Answering your questions: what we propose with this RFC is to support platforms for which there is no way to adopt sanitizers by adding a special mapping or tweaking the MEM_TO_SHADOW() macro. As you already said, the problem with such platforms is that the amount of available physical memory is not sufficient to shadow-map the whole address space to sanitize. The solution we propose is to claim a fixed set of ways, such as macros and functions, that provide access to physical shadow memory so that by implementing these macros and functions one can support sanitizers even on platforms that: 1) do not have hardware support for virtual memory and 2) can only allocate physical memory by relatively small pieces whose base addressses are not known at compile-time. This includes implementing a software shadow memory manager on top of a malloc()-like API. In addition, the resulting support shall be compact and efficient enough to be practical on such platforms and the introduced abstraction layer shall have zero penalty in terms of code space and performance for the already supported targets.

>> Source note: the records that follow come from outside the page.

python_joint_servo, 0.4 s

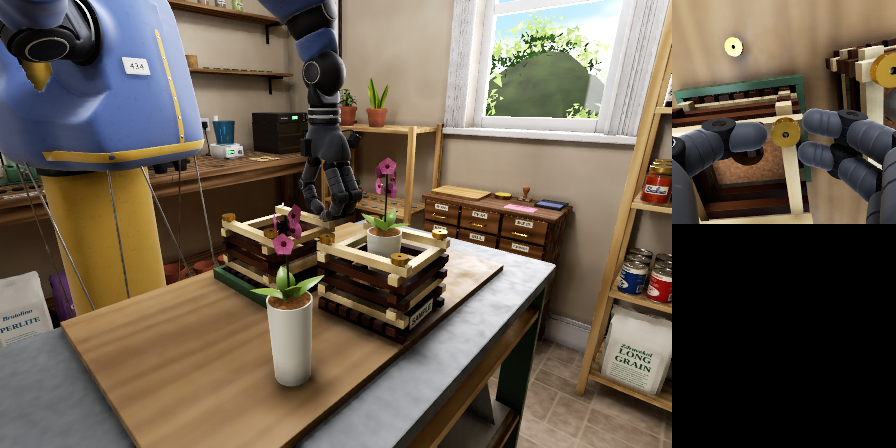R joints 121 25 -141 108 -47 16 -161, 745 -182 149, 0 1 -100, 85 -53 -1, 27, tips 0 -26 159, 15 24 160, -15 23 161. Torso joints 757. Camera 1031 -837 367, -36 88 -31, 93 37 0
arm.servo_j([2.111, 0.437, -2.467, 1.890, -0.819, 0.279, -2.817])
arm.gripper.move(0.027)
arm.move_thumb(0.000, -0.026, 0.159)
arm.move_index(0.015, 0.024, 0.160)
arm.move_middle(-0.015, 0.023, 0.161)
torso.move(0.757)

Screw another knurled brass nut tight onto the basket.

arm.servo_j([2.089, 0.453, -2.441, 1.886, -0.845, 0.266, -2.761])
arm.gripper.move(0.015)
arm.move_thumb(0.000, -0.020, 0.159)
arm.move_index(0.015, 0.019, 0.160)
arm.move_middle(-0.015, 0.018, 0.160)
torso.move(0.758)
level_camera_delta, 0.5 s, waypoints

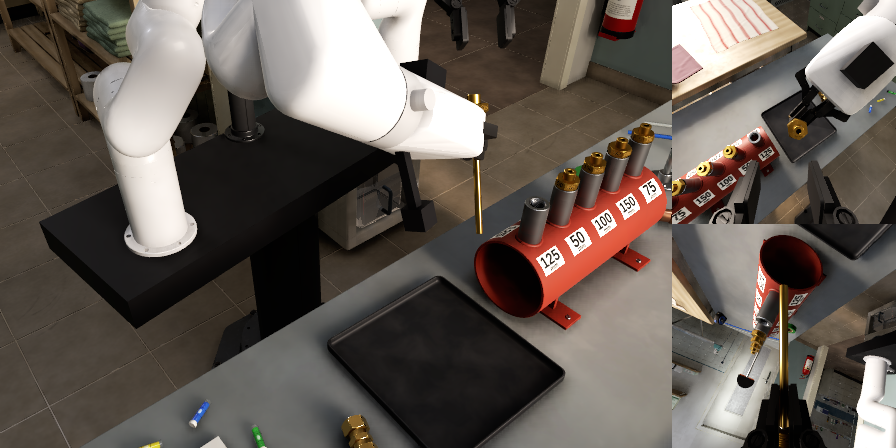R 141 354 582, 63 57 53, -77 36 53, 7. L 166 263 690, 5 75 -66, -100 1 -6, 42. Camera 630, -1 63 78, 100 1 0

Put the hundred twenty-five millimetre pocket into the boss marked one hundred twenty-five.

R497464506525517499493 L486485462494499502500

The proposed approach to the abstraction layer is to provide macros and functions that perform necessary operations with physical shadow memory by given virtual shadow addresses or virtual shadow address ranges. For example, for Asan there is function VShadowToPShadow() declared as:
u64 *VShadowToPShadow(uptr vs);
that returns a pointer to a physical shadow cell by its virtual address and makes sure that the piece of physical shadow memory (the physical shadow page) the address belongs to is allocated and accessible. For perfomance reasons there are also block shadow memory functions that peform various operations over virtual address ranges rather than individual addresses. There is also a function that explicitly releases physical shadow memory. That function can be implemented in any way suitable for a given specific platform. The only requirement is that subsequent read accesses to the released shadow memory yield zeros, so the simplest implementation is zeroing out the specified region.
Please see the updated patch at:
https://reviews.llvm.org/D30583
for details. This patch implements a software shadow memory manager on top of Linux mmap(). With this patch we pass Asan and Tsan tests with a promising slowdown ratio.
Re: instrumentation: yes, to support platforms that only support manual/explicit allocation of physical memory the only way is to instrument the code to sanitize with RTL calls.
One important quality of the abstraction layer that we would like to maintain is that it is never required to perform backward physical-to-virtual translations as they may be extremely inefficient in some cases. Since the santiziers themselves require shadow-to-application memory translations to be supported, we have to deal with both the concepts of virtual and physical shadow addresses. Since the abstract layer operates in terms of virtual shadow addresses, it does not affect how application memory addresses translate to virtual shadow addresses. This means one can choose whatever mapping will do better for his platform and then decide whether to rely on hardware-driven allocation of physical pages or implement a custom software memory manager.
Thanks again and please let me know if I can help more.
Regards,
Ivan